- Born: William Lee Neal October 7, 1955 (age 70) Fort Belvoir, Virginia
- Other name: Wild Bill Cody
- Occupation: Retired military soldier
- Years active: 1998
- Spouses: 4
- Children: 2
- Relatives: 1 brothers 3 sisters
- Motive: Confidence tricks Rape
- Convictions: First degree murder (3 counts) First degree sexual assault (2 counts) Second degree kidnapping (2 counts) 1 count menacing
- Criminal penalty: Death; commuted to life imprisonment

Details
- Victims: 3 killed 1 raped
- Date: June–July 1998
- Country: United States
- State: Colorado
- Weapons: Splitting maul
- Date apprehended: July 1998

= William Lee Neal =

American serial killer and con artist

William Lee "Cody" Neal (born October 7, 1955) is an American convicted serial killer, rapist, and con artist. Neal was sentenced to death for the murders of Rebecca Holberton, Candace Walters, Angela Fife, and the rape of a fourth woman Neal held against her will, all in 1998.

== Early life and crimes ==
Neal was born the second of 2 sons and also had 3 sisters. He was named after a family pastor, William Lee, and one of his uncles was a minister. His father was an Air Force chief warrant officer who retired when Neal was nine. His mother, who died from cancer in 1995, was regarded as his family member he loved most and the one who kept his father in check, his father devoting to her in turn. Neal considered work in the FBI or as a minister, crediting his father taking him to museums in D.C. and his devotion to Christ through his uncle. He joined the army when he was seventeen.

== Murders and arrest ==
According to his sister, Neal was questioned by the FBI for the abduction, rape, and murder of a girl at a New York gas station in the 1980s, before being ultimately cleared as a suspect. No further specific details of the case have been publicly revealed.

At the end of June 1998, Neal bought nylon rope, duct tape, and a splitting maul. Neal lured with the promises of repaying his debts and promising business deals, first killing Rebecca on June 30, then Candace on July 2. He wanted to cover them both with blankets, which only Rebecca consented to, and then he killed them by smashing the maul into their heads, draining their bank accounts after they were dead.

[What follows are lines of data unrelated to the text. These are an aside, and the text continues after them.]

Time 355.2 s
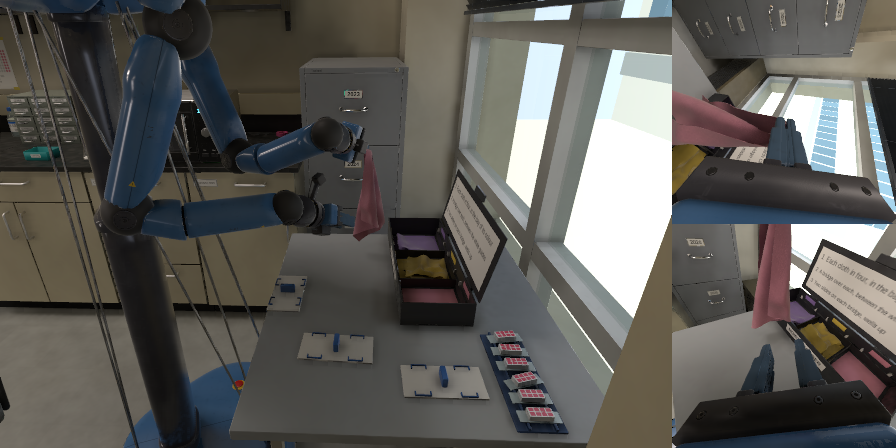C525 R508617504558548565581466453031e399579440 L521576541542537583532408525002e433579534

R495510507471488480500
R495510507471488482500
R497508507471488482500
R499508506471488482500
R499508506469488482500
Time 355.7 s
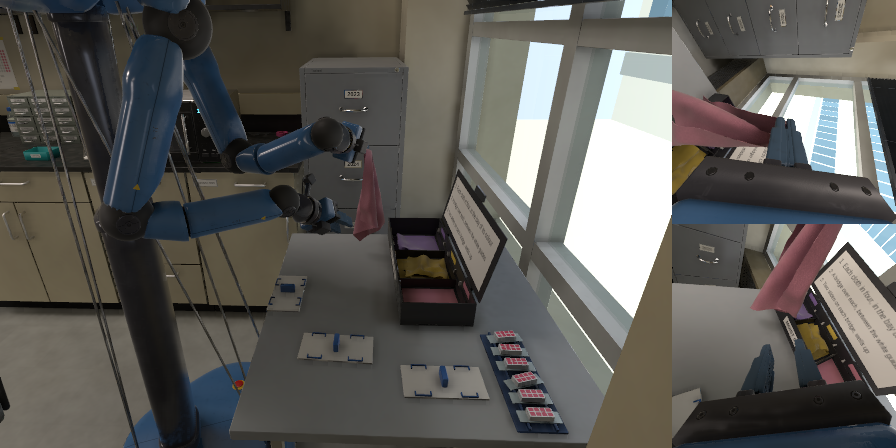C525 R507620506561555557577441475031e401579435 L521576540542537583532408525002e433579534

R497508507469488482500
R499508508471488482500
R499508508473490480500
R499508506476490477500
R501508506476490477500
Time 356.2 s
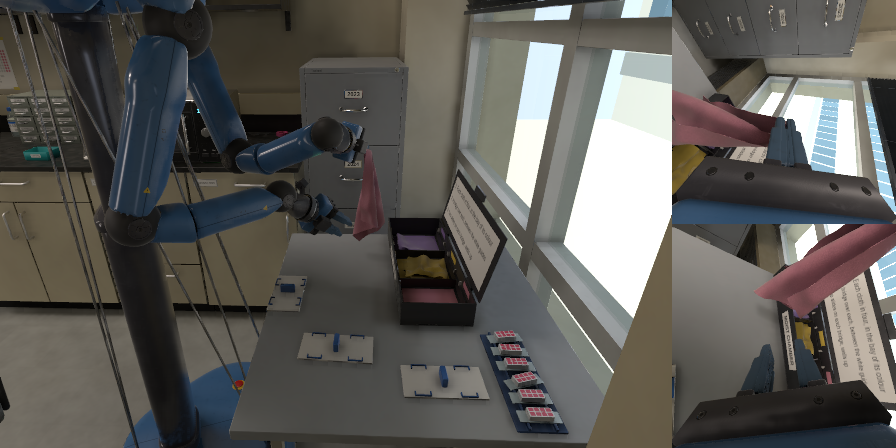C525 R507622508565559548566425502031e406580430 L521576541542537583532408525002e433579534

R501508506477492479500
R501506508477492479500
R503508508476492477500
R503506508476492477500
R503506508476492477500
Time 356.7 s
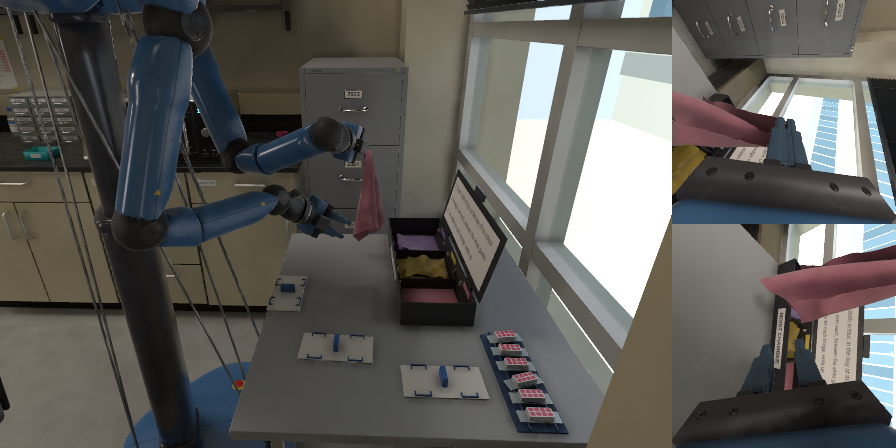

Neal had seduced two roommates, "Suzanne" and "Beth" (their real names were never publicly released), after meeting them at a bar. He was also seeing Angela Fite and went into business with her. Neal asked Suzanne to accompany him allegedly to meet with lawyers for his work, around the same time he proposed to Beth and threw a lavish celebration. On the night of July 5, Neal abducted Suzanne, blindfolded and gagged her, and tied her to a mattress. He cut off her clothes, made her feel a piece of one woman's skull, and even kicked her body to show she was dead. After molesting Suzanne, Neal left and threatened her into not saying or doing anything. He then abducted and killed Angela in front of Suzanne, then untied Suzanne and orally raped her at gunpoint. Neal then took Suzanne to Beth, placed a gun and tape recorder on a table, and ran the recorder to confess to his crimes for two hours. Neal ordered Suzanne, Beth, and a friend of theirs to delay calling the police, but Suzanne called them anyway.

Neal, while at large, responded to calls from law and justice and refused to surrender without consulting an attorney. With the risk of Neal posing a danger to more people, Deputy District Attorney Mark Pautler called Neal and stated that he was a defense attorney, lying, to get Neal's surrender. Neal also provided confessions to his crimes over the phone. Neal eventually agreed to a surrender and was arrested, but Pautler faced a disciplinary hearing for his actions. Pautler was ruled to have beyond boundaries of conduct, having provided Neal false information and not informed him of his rights, and sentenced to a three-month suspension of his license.

== Trial and sentences ==
Neal pled guilty to two counts of first-degree murder, two counts of first-degree sexual assault, and seven other charges, ranging from kidnapping to menacing. His hours-long confession was played to demonstrate his personality in the sentencing phase. He appealed against the chance of him being sentenced to death, but he was given a death sentence in September 1999. It was commuted to life in prison in 2003.

The families of the murdered women continue to support each other, and Neal's ex-wives keep in steady communication with each other.